Correcting long noisy reads on DBG from short accurate reads using k-mer moving. The DBG contains a smaller kmer (e.g. k=25) for k-mer moving, and a bigger kmer (e.g. k=41) to verify the path of kmer moving. The bigger kmers are stored in counting-bloom-filter to save the memory.
Building the DBG:
wtcorr -t 32 -i read_1.fa -i read_2.fa -k 25 -K 41 -w sr.k25K41.dbg
and correcting:
wtcorr -t 32 -r sr.k25K41.dbg -c 5 -0 3 -1 2 -L -o corrected.fa raw.fa
wtcorr is very slow in large genome. It doesn't trust any matched kmer, and try to start graph alignment from any possible matched kmer. Given a matched kmer between PacBio read and DBG, it performs forward and backword kmer moving, and merges the alignments. By default, it is local alignment mode. It will give more than one corrected fragments. There may be more than hundreds of matched kmers, there would be many kmers are random-matched (depends on the genome size and PacBio errors). So that, when come to a kmer contained in prevois local alignment, it may loss the true. I have worked out a algorithm which can start alignments from all matched kmers, and use dynamic programming to avoid repeat calculation. However, it is not implemented by now.
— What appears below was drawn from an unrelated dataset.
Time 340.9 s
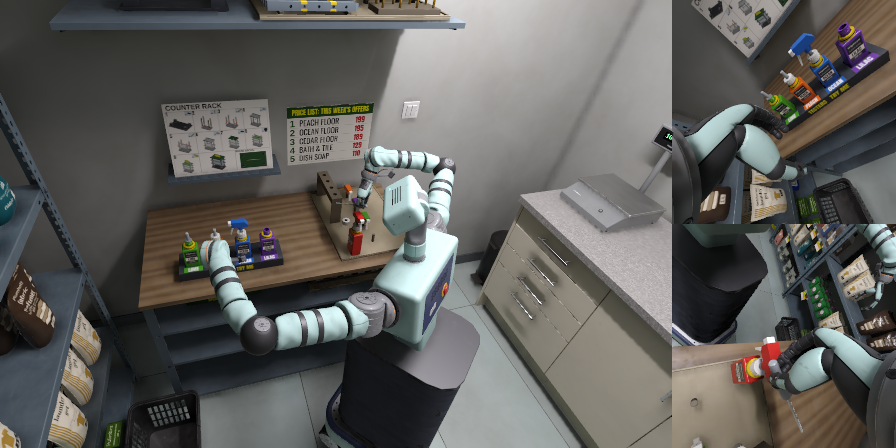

Whether error correction helps or not? Correcting pacbio reads using short reads or itselves, MUST answer this question: Can we distinguish repetitive sequences simplely? Here, repetitive is defined by calculation in the background of high sequencing error, espically INDELs. For less repetitive genomes, error correction will works well and simplify the process of assembly. However, TGS is expected to solve complicated genomes, which always have flood of repeats, will error correction still works well? In SMARTnodeovo, I choose to assemble un-corrected long reads.
Align read against its reverse complementary sequence, to detect reads which may miss its adpter. wtcyc generate a read mask file to discribe which part of reads can be used in further analysis. User needn't process the raw reads file, downstream programs can recongize this mask file.
wtcyc -t 32 -i wt.fa -o wt.cyc.clp -a wt.cyc.infowt.cyc.clp is the resulting mask file. wt.cyc.info is the alignments.
wtcyc is obselete, because it may clip the real DNA palindrome (exists in large genome), and cause breakpionts on genome. I classfy this kind of structure error as chimeric, and solve it in wtclp.